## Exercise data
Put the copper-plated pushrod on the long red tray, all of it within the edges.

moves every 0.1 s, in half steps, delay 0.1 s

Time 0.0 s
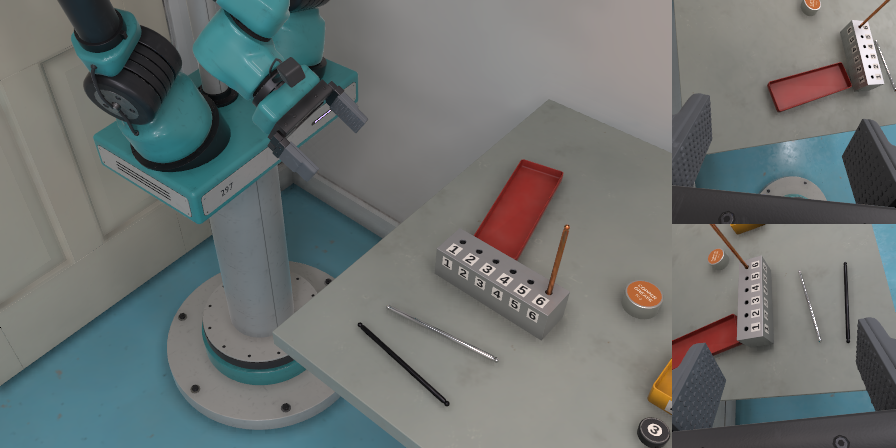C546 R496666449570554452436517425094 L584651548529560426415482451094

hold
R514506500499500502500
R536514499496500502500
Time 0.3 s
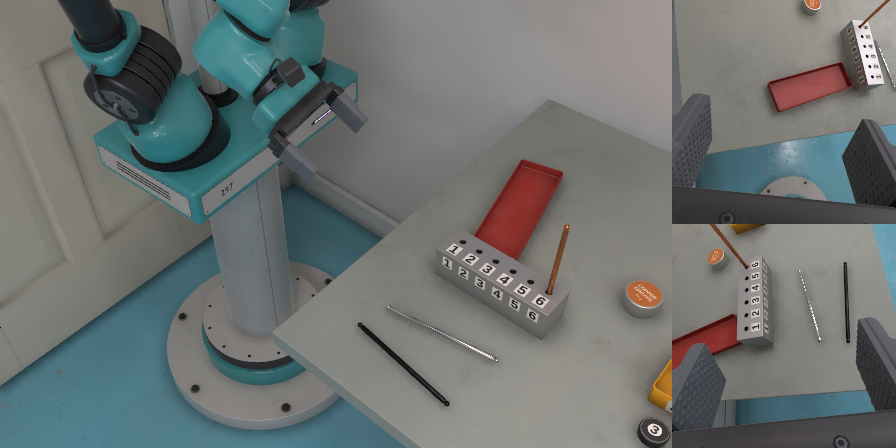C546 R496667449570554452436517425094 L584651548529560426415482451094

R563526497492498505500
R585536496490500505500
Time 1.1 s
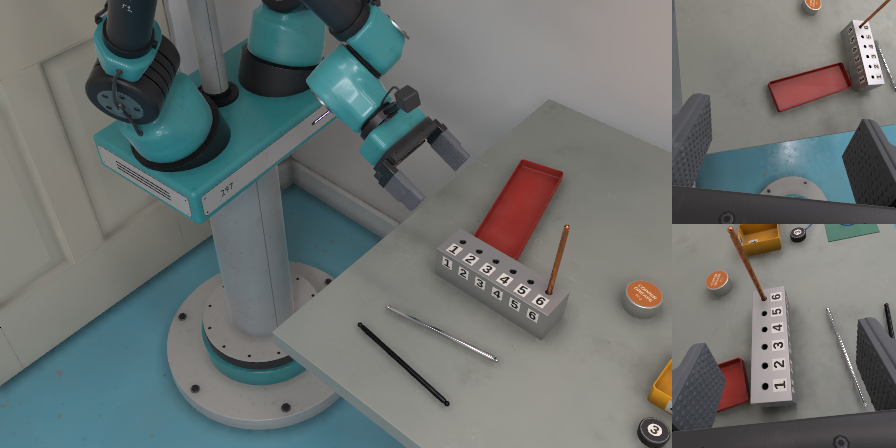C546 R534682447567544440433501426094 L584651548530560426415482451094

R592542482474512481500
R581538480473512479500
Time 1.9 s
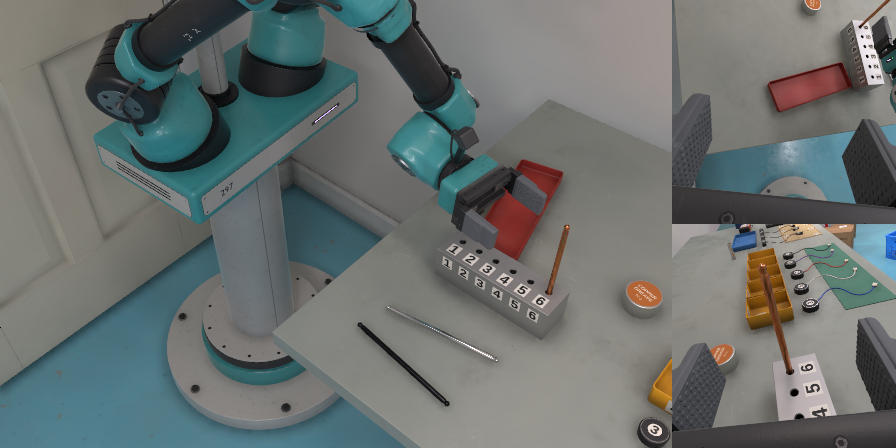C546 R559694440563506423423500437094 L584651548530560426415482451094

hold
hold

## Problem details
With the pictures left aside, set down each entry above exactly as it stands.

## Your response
Put the copper-plated pushrod on the long red tray, all of it within the edges.

moves every 0.1 s, in half steps, delay 0.1 s

Time 0.0 s
C546 R496666449570554452436517425094 L584651548529560426415482451094

hold
R514506500499500502500
R536514499496500502500
Time 0.3 s
C546 R496667449570554452436517425094 L584651548529560426415482451094

R563526497492498505500
R585536496490500505500
Time 1.1 s
C546 R534682447567544440433501426094 L584651548530560426415482451094

R592542482474512481500
R581538480473512479500
Time 1.9 s
C546 R559694440563506423423500437094 L584651548530560426415482451094

hold
hold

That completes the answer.